Ray focused on the data. He was still new to the skill; he theorized that the bear was agitated because Viktor had threatened her. She was expecting another fight.
Ray adjusted his tactics. He then activated Primal Naturalist’s ‘Beast-Speak.’
He didn't make eye contact yet. He averted his gaze slightly, angling his body sideways, a universal sign in the animal kingdom that says,
I am not challenging you.
He kept his hands open and low.
The effect was subtle but powerful.
The Iron-Hide Matriarch stopped mid-roar. She blinked, her massive head tilting to the side. She sniffed the air loudly, her nostrils flaring.
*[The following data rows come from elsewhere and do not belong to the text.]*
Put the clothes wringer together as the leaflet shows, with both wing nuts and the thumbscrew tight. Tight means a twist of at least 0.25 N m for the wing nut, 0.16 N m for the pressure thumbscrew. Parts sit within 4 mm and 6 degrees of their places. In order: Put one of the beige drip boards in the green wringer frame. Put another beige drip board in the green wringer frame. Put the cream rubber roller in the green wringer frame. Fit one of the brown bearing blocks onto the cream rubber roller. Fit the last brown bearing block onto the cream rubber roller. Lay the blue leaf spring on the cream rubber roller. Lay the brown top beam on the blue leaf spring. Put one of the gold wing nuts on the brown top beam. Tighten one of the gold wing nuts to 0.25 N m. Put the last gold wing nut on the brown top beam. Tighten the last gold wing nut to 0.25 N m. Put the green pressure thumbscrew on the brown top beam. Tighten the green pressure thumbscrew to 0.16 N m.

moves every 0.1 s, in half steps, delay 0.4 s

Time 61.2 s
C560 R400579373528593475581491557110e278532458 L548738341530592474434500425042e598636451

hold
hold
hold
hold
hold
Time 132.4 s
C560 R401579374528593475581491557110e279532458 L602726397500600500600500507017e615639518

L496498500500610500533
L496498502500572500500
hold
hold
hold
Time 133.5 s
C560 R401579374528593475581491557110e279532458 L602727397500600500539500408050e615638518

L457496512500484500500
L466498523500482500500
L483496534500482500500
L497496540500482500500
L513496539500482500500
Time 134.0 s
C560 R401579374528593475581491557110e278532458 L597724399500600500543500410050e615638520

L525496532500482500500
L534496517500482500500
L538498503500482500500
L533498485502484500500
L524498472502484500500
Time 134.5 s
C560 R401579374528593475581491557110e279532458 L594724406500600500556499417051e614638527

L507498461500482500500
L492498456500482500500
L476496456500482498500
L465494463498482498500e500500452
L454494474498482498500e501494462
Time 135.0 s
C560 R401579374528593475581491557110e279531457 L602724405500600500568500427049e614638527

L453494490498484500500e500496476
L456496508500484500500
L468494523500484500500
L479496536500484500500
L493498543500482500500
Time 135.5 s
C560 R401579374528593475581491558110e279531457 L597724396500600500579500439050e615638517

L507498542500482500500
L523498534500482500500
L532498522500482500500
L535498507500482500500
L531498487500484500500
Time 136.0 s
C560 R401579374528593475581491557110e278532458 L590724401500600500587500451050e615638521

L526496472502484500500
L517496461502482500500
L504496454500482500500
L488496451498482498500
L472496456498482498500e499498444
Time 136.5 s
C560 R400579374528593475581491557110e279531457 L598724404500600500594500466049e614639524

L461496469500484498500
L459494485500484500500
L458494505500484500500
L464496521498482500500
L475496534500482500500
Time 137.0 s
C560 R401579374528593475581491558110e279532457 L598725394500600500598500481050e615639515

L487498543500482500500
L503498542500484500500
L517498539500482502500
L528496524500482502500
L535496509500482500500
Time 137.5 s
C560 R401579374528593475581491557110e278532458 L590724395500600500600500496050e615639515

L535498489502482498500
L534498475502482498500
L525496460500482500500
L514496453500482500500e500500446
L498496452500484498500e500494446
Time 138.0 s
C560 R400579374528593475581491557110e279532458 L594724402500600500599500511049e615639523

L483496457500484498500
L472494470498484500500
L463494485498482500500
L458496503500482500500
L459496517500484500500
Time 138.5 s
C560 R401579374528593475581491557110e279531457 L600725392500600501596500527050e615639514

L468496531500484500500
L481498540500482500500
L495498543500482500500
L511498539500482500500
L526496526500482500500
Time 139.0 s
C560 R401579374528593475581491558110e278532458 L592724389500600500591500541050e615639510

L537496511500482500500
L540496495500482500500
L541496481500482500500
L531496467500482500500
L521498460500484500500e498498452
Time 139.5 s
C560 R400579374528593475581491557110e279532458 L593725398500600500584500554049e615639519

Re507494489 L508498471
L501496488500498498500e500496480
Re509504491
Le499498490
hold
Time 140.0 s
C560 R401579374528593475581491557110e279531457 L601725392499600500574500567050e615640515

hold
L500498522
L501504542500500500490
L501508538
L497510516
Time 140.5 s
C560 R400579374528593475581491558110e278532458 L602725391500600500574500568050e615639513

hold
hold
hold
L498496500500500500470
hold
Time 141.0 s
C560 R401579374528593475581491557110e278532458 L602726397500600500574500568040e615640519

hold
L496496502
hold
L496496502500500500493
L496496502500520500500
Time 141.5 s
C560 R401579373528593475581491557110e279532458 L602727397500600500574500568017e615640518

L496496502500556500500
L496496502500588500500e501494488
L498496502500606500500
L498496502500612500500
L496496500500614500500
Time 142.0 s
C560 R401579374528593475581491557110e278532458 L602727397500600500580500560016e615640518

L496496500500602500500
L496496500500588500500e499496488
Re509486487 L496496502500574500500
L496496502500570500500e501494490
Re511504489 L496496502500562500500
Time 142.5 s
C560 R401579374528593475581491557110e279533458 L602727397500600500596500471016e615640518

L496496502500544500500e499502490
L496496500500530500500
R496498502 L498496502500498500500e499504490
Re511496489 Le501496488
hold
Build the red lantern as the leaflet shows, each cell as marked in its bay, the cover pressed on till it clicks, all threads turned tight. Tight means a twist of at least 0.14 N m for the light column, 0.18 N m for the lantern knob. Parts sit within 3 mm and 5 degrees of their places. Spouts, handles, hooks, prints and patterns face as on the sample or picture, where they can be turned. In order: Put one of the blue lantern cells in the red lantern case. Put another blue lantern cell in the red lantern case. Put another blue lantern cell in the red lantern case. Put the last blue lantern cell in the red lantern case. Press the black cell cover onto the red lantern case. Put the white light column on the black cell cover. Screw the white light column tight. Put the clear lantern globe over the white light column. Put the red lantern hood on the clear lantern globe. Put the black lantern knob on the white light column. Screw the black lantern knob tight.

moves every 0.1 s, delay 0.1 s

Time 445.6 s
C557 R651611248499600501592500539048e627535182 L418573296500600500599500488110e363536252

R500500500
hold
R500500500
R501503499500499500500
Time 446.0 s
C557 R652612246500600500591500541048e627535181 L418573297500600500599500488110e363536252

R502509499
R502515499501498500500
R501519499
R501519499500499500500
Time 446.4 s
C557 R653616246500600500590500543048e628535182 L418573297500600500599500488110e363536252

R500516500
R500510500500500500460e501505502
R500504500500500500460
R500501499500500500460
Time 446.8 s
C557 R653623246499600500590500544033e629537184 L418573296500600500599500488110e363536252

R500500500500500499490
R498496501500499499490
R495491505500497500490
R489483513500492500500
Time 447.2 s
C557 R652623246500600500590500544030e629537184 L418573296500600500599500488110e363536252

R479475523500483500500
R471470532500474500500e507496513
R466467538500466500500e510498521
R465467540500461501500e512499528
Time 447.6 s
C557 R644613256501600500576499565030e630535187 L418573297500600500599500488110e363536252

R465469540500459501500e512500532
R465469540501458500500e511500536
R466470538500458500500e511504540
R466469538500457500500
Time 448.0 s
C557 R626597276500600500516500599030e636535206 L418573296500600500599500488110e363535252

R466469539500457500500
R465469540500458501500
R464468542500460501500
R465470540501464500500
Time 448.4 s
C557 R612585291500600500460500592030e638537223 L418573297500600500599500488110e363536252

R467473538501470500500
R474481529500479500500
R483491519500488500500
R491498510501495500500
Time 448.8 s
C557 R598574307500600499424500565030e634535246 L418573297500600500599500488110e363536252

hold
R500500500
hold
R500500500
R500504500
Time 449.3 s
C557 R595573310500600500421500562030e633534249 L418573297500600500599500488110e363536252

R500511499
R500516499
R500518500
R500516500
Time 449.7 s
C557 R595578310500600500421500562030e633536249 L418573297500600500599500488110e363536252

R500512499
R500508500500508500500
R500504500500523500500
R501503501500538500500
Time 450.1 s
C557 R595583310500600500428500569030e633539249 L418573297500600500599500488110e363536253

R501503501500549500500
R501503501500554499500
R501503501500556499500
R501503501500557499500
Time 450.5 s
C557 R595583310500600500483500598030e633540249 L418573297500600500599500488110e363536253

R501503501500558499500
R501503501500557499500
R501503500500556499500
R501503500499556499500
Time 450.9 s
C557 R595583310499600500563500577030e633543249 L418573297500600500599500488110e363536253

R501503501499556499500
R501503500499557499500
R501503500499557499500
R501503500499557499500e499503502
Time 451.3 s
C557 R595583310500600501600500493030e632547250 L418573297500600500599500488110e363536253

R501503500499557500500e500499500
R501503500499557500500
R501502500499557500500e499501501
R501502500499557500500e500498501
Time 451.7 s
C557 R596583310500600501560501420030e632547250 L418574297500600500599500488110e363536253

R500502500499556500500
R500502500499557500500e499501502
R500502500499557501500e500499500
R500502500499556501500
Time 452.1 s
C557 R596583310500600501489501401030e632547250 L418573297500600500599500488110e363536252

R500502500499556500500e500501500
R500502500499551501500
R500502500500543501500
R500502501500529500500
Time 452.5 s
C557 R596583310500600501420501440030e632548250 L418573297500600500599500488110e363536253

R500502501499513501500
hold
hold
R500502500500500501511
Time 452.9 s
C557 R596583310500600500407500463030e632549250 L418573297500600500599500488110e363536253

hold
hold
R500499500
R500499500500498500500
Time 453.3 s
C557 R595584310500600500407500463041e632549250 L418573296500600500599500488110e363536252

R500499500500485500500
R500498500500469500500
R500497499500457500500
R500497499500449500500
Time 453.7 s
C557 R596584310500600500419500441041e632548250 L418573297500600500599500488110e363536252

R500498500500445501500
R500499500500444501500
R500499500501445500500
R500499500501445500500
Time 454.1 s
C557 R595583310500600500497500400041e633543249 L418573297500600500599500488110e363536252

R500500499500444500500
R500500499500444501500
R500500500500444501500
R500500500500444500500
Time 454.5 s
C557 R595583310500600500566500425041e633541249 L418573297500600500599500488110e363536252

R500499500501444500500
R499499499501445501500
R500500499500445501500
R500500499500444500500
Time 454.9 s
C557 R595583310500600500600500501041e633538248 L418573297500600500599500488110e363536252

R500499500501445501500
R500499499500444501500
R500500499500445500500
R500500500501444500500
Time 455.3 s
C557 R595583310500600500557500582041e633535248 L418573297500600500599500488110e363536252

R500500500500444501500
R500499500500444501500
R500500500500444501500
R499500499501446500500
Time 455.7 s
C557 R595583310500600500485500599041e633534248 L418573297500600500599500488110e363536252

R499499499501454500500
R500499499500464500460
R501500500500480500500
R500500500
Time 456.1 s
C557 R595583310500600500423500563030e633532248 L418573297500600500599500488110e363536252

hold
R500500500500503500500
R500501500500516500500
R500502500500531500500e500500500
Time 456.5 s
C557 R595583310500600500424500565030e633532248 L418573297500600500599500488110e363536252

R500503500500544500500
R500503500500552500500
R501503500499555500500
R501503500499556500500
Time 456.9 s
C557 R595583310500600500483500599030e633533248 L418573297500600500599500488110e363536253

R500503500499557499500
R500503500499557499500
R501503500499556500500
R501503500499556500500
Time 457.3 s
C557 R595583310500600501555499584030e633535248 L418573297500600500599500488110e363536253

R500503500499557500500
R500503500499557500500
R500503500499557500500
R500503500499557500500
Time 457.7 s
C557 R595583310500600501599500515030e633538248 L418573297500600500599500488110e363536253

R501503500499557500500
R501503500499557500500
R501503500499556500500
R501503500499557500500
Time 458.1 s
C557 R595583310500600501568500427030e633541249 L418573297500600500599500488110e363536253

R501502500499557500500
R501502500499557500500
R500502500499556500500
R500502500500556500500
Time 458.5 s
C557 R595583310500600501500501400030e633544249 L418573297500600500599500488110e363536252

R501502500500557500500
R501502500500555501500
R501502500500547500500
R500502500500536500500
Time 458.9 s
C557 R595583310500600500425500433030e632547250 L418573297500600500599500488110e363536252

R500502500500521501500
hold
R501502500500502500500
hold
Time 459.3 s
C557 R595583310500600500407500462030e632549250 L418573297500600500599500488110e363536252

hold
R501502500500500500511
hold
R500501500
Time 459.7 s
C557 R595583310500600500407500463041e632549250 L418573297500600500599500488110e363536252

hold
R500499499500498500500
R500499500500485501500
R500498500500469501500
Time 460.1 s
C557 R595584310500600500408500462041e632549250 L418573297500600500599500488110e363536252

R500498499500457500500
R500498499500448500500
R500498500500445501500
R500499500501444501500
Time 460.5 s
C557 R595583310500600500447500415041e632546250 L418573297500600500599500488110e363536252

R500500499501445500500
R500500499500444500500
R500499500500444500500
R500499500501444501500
This small, two-legged thing wasn't flaring mana like the other one. It wasn't posturing. It moved like the wind through the grass.
Is it prey?
No, it wasn't running.
Is it a threat?
No, it wasn't challenging.
Ray stopped ten feet away. He let out a low, soft exhale, matching the rhythm of the bear's own breathing.
The Iron-hide Matriarch lowered her paws to the ground. She didn't retreat, but the tension in her shoulders dropped. She watched Ray with intense, confused curiosity, her ears flicking back and forth.
Ray slowly turned his head, finally locking eyes with her, not with a glare, but with a soft, blinking gaze.
“That’s it, girl,”
Ray said, his voice dropping to a low, rumbling timbre that vibrated in his chest, a tone suggested by the Naturalist.
“We’re just having a look.”
Master Spero’s eyebrows shot up. She leaned forward, her whip dangling forgotten in her hand. She had seen students freeze beasts with fear, but she had never seen a student de-escalate a raging predator simply by breathing correctly.